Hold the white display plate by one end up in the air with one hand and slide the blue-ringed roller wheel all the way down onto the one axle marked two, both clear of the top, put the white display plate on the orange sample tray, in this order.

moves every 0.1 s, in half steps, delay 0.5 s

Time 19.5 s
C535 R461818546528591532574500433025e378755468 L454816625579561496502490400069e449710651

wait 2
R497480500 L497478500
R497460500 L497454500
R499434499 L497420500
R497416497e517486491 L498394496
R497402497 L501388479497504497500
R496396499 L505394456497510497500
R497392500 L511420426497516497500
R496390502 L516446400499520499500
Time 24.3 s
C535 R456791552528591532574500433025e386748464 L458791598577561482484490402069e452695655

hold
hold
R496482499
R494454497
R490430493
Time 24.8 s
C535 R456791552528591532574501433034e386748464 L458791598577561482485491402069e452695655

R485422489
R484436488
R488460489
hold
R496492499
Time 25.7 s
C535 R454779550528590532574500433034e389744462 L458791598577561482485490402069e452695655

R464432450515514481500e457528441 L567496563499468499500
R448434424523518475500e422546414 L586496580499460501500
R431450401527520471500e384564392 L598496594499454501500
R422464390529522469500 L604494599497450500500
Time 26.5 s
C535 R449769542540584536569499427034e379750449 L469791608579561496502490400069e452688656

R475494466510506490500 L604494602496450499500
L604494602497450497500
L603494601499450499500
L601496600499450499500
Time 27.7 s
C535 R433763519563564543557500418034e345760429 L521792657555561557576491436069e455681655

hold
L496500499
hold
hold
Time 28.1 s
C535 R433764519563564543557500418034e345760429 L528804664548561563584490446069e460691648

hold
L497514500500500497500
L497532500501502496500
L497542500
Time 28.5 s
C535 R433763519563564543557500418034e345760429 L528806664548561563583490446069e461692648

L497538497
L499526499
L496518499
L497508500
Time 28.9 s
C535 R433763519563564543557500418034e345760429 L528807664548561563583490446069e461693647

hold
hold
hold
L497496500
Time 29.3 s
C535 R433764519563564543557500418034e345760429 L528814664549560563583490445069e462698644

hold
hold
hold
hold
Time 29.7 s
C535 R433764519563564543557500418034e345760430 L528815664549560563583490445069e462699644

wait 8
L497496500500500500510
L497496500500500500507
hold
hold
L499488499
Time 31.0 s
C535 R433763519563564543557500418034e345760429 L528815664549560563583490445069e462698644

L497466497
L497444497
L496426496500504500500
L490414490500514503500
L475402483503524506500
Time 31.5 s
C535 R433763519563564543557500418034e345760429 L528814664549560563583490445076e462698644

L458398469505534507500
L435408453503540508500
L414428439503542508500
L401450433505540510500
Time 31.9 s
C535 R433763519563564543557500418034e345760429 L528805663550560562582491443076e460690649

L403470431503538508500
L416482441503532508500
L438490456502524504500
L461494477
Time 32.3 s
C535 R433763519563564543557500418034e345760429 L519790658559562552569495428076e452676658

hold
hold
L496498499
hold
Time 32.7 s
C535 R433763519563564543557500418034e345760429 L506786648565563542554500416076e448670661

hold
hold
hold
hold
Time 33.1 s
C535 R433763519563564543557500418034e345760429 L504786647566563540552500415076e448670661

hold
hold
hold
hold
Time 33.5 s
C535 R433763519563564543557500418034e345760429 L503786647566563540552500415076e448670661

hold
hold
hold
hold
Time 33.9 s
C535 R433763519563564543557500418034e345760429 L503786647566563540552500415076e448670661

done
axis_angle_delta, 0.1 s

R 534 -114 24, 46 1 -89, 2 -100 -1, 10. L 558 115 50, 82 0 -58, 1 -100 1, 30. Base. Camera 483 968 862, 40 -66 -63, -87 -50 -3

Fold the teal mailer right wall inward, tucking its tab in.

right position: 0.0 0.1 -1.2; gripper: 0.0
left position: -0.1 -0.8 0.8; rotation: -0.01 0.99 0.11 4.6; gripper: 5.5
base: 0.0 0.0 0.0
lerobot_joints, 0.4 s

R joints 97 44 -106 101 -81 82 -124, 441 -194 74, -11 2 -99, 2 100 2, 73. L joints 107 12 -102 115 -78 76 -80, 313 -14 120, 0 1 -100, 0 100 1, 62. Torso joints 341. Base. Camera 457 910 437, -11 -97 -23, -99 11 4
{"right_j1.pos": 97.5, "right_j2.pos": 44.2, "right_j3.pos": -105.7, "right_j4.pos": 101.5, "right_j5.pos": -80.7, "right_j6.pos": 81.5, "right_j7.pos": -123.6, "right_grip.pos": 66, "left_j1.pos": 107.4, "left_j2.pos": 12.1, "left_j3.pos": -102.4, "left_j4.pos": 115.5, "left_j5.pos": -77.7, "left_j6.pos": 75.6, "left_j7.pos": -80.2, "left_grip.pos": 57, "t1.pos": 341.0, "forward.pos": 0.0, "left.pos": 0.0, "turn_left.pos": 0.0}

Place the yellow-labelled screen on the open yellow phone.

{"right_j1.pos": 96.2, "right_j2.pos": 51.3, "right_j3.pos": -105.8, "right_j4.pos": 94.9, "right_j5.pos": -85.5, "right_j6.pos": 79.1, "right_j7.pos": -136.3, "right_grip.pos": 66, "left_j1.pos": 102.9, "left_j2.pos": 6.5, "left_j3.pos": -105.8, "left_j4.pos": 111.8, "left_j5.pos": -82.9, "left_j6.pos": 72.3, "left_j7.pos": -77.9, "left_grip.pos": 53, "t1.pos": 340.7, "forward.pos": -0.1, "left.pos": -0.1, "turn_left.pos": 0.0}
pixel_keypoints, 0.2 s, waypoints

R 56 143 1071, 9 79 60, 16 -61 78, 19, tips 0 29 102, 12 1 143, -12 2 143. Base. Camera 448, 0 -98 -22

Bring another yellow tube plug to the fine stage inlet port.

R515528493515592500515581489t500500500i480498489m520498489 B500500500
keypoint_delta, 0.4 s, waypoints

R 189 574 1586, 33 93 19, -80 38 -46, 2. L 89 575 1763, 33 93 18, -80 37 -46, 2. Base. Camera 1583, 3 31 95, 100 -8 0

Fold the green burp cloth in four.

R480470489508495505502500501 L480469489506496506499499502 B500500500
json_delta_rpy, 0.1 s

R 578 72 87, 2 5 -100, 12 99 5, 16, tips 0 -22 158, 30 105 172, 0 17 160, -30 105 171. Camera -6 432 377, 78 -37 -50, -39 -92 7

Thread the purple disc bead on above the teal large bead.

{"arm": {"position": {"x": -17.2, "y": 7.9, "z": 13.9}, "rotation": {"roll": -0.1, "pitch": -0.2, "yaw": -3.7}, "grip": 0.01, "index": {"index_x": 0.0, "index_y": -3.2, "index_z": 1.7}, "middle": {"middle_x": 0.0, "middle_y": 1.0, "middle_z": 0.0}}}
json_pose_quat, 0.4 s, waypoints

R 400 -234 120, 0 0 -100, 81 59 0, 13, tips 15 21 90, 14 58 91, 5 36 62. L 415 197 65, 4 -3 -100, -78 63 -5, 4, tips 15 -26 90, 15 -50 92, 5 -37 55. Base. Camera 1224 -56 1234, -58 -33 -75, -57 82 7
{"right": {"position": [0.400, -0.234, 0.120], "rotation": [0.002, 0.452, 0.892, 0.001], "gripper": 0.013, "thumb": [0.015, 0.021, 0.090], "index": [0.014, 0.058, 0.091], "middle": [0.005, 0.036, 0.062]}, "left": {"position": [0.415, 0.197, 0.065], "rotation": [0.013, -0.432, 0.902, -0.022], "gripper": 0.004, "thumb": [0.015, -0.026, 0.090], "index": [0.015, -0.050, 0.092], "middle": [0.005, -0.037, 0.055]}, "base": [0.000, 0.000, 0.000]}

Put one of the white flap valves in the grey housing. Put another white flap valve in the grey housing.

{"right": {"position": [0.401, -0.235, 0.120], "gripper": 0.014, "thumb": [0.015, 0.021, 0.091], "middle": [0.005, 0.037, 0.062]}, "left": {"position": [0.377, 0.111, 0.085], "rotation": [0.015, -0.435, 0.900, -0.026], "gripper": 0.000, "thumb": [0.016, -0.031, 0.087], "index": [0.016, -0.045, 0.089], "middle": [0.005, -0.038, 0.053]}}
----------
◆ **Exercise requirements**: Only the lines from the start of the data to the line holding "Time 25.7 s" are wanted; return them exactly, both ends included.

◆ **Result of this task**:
Hold the white display plate by one end up in the air with one hand and slide the blue-ringed roller wheel all the way down onto the one axle marked two, both clear of the top, put the white display plate on the orange sample tray, in this order.

moves every 0.1 s, in half steps, delay 0.5 s

Time 19.5 s
C535 R461818546528591532574500433025e378755468 L454816625579561496502490400069e449710651

wait 2
R497480500 L497478500
R497460500 L497454500
R499434499 L497420500
R497416497e517486491 L498394496
R497402497 L501388479497504497500
R496396499 L505394456497510497500
R497392500 L511420426497516497500
R496390502 L516446400499520499500
Time 24.3 s
C535 R456791552528591532574500433025e386748464 L458791598577561482484490402069e452695655

hold
hold
R496482499
R494454497
R490430493
Time 24.8 s
C535 R456791552528591532574501433034e386748464 L458791598577561482485491402069e452695655

R485422489
R484436488
R488460489
hold
R496492499
Time 25.7 s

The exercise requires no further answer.